The problem involves calculating probabilities for independent events A and B, where P(A) = 0.30 and P(B) = 0.50. The specific tasks are to compute P(A U B) and P(A' ∩ B).
There is an ongoing exploration of the concepts of independence and exclusivity, with some participants providing clarifications and corrections to the initial attempts. Guidance is offered regarding the correct formula for calculating the union of independent events, and there is recognition of the need to understand the implications of independence on the intersection of events.
Participants express uncertainty about the definitions and calculations involved, particularly regarding the intersection of independent events and the implications of the events not being exclusive.
vanitymdl said:Homework Statement
A and B are independent, P(A) = 0.30, P(B) = 0.50. Compute P(A U B) and P(A' intersect B).
The Attempt at a Solution
P(A U B) = 0.30 + 0.50 = 0.80
P(A' intersect B) = 1 - 0.30 = 0.70
this is obviously wrong
SammyS said:The first one looks OK .
Yes, incorrect.
What is P(A') ?
Isn't P(A ∩ B) = 0 ? In other words, A ∩ B = ∅ , the null set.

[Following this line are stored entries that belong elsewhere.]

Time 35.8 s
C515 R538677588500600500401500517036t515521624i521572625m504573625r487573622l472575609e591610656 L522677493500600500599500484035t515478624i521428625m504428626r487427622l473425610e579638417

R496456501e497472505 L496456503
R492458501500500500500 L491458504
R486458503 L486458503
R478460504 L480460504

So what is A' ∩ B and thus P(A' ∩ B) ?
Yes, of course you're correct, ehild !ehild said:Independent does not mean exclusive. The two events can happen together. If A is throwing "6" with one dice and throwing "5" with the other dice, these events are independent but not exclusive.
http://www.mathgoodies.com/lessons/vol6/addition_rules.html
ehild
vanitymdl said:Well I got the first one incorrect and I don't know exactly why because wouldn't the union be what is included in the set A and B. That's why I added them.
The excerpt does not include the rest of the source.